Ratzinger mencionou a imaterialidade do Espírito Santo e como é assim que Ele age no conclave que decide quem será o sucessor de um papa. Suponho eu, em linguagem brasileira, o Espírito Santo não é um cabo eleitoral, um puxador de votos, um dono de consciências. Ele é o Espírito, não é algo nem alguém que manda nos outros como um latifundiário das regiões mais atrasadas do Brasil, dono de terra e dono de gente.
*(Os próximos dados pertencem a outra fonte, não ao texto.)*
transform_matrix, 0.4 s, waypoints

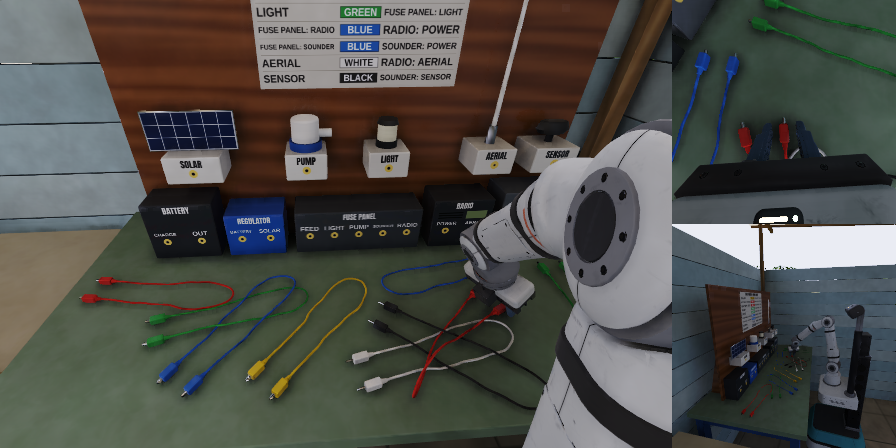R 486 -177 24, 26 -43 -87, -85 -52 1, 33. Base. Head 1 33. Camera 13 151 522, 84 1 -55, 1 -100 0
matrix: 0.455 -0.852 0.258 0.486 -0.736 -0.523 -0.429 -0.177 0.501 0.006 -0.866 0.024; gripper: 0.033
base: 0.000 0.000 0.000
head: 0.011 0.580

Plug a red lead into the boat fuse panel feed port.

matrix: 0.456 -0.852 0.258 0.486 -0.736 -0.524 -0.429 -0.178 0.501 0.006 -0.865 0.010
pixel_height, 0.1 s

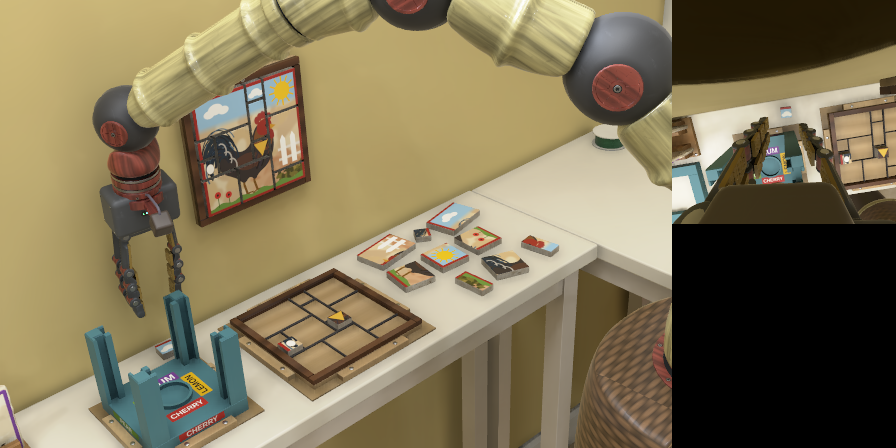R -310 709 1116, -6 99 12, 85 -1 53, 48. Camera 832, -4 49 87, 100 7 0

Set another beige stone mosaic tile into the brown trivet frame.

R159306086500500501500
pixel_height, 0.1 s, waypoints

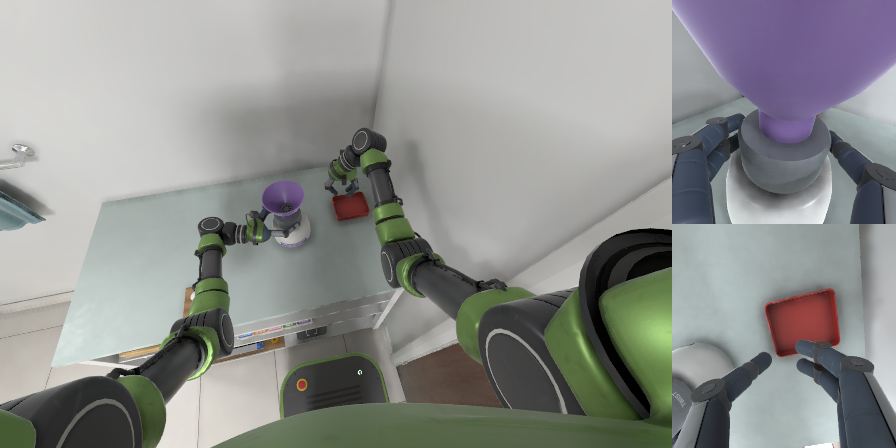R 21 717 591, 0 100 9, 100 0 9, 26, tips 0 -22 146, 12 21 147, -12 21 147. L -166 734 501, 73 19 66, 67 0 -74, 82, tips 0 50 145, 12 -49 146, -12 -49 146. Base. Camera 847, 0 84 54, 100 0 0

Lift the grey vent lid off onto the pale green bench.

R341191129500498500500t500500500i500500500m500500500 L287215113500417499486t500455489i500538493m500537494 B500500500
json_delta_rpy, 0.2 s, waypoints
Lá onde está, Ele não faz política nem a faz
como a fazem aqueles que nos dominam para nos minimizar, para mandar em nossa
vontade política, que usurpam na eleição o que é o nosso mandato de
representação, que não nos representam porque se apossam de nossa vontade
política como donos, e não como representantes.
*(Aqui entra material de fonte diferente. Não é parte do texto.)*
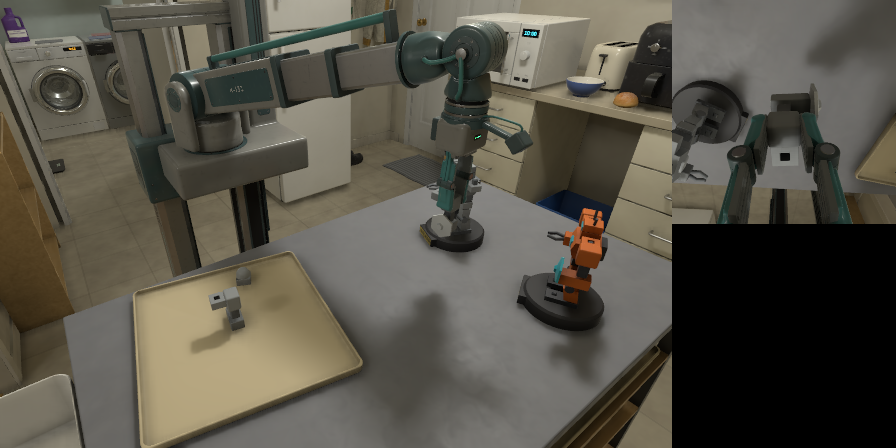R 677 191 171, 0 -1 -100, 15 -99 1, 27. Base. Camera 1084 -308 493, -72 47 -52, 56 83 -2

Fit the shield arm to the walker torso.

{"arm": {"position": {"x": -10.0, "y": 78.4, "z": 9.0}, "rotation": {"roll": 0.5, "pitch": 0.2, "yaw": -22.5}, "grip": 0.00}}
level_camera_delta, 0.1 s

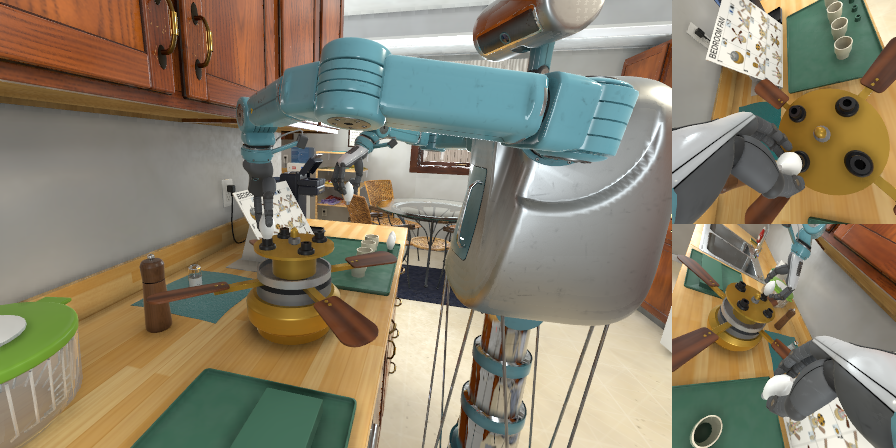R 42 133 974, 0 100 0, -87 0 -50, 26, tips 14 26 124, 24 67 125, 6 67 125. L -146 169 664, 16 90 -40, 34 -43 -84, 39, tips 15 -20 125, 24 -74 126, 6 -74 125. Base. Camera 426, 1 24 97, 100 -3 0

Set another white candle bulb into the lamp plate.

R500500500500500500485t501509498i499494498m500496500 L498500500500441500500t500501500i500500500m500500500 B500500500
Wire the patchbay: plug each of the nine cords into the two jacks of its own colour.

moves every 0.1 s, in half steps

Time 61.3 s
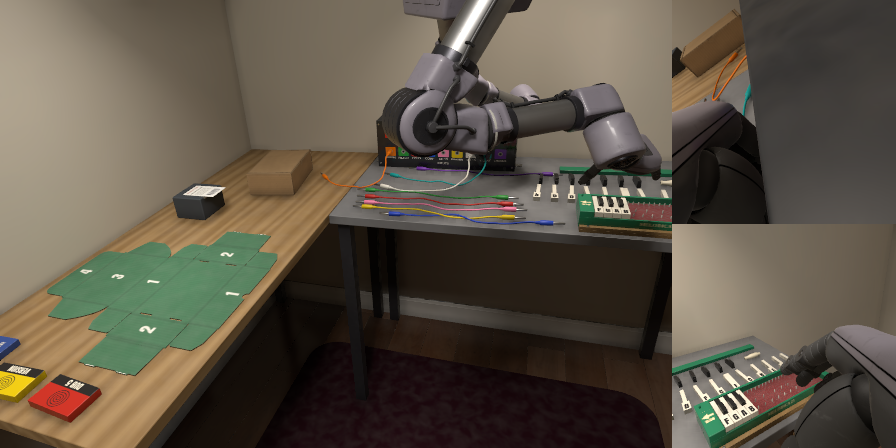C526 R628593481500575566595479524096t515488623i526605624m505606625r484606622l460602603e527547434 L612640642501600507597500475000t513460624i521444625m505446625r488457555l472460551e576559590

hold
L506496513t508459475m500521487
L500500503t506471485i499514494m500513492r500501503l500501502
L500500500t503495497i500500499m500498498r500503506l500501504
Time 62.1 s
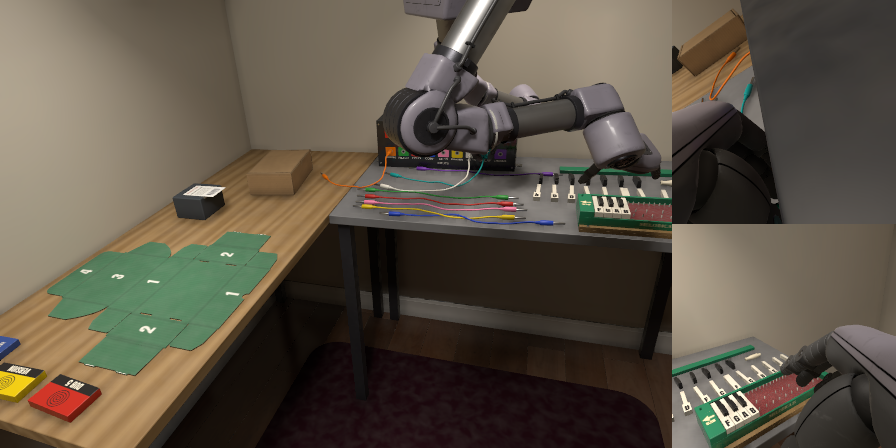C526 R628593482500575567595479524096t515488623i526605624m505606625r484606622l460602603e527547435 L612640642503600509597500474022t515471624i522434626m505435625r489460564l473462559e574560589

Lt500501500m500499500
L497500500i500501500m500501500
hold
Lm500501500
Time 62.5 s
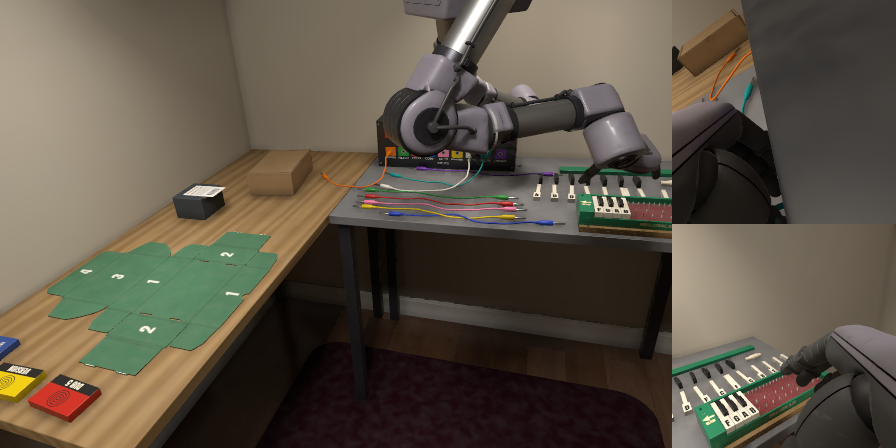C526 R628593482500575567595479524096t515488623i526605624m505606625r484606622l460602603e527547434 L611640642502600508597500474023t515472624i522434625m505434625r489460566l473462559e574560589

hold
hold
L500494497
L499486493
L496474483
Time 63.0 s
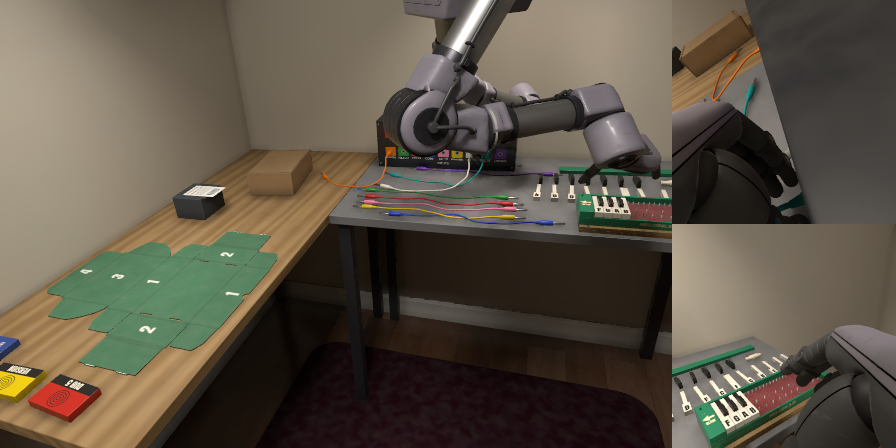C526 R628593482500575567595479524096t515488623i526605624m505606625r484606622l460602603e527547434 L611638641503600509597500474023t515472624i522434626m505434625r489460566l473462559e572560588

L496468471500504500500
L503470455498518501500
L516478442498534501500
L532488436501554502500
A morada do Espírito Santo, no conclave desta
era, é a Capela Sistina, o local do encontro dos cardeais eleitores. Ele é
invisível, mas todos os cardeais eleitores sabem que ele está lá. Pois são eles
que para lá o levam consigo.
Não importam as diferenças que lhes atribuem
os que acham que sabem tudo e que pouco ou nada sabem a respeito do que ali
acontece e do resultado desse acontecer. Enormes tolices aparecem na mídia. Não
há ali nem liberais nem progressistas, nem esquerdistas nem direitistas, nem
negros nem brancos.
Lembro de uma conferência sobre direitos
humanos no Tuca, em São Paulo, num debate promovido pela Igreja Católica e
presidido pelo cardeal Dom Paulo Evaristo Arns (cujo sobrinho, cardeal do
Amazonas, participa deste conclave), em que um teólogo metodista, americano,
negro, concluiu sua fala com esta afirmação incisiva: “Deus é negro!”. O que
provocou indignação e bate-boca.
Todos tinham uma interpretação contra ou a
favor. Até que Dom Paulo sugeriu que se desse a palavra a quem melhor poderia
resolver a dúvida, o orador. A resposta foi simples: “Deus é negro porque ele é
a vítima!”, uma resposta bíblica, inspirada na grande revelação da cruz e do
calvário.
O papa eleito ali na Capela Sistina é uma
criação do conclave, alguém que ali entra com um nome e sai com outro, alguém
que renasce no Espírito e nesse renascimento expressa o carisma de sua nova
identidade. É nesse renascimento que, então, o Espírito Santo revela sua
vontade. E, então, também fica sabendo qual foi Sua escolha em face da
diversidade de vocações e de perfis humanos e católicos que a igreja colocou
diante dele.
A história do papado demonstra claramente
que, em consequência dessa interação entre o sagrado e o profano, os que votam
em nome do Espírito Santo podem ser frágeis e fazer uma interpretação errada do
que Ele lhes inspira.
O processo de escolha é um processo
dialético, de certo modo no sentido do movimento da história na concepção do
cisterciense Gioacchino Da Fiore, amigo de São Francisco. Tão influente em
larga parte do mundo, também aqui no Brasil. Um modo de pensar o mundo e a vida
que reconhece a existência de uma era que é a era do Espírito Santo, uma era de
chegada e de superações.
Nasci pouco antes da eleição do cardeal
Pacelli como Pio XII. Supostamente fora escolhido por seu antecessor, o cardeal
Siri, de Gênova. Mas Siri não foi o eleito. Há enorme celeuma em torno da
anomalia da fumaça branca substituída pela fumaça preta e só pouco depois de
novo pela fumaça branca. O eleito foi Ângelo Giuseppe Roncalli, o papa João
XXIII.
Fiz peregrinação a Sotto-il-Monte na
província de Bérgamo, na Itália, à pequena casa camponesa e modesta em que
Roncalli nasceu. Em termos brasileiros, uma casa caipira, parecida com a de
meus avós que viviam na roça.
Numa parede de um pequeno cômodo, em um
quadro, metade da passagem de trem de ida e volta entre Veneza e Roma. Roncalli
não fora a Roma para ficar. E Siri nunca confirmou a informação de que fora
eleito e, a pedido, renunciara no ato, sob argumento de que não podia violar o
juramento de segredo. Mas, podia, se não acontecera não era segredo.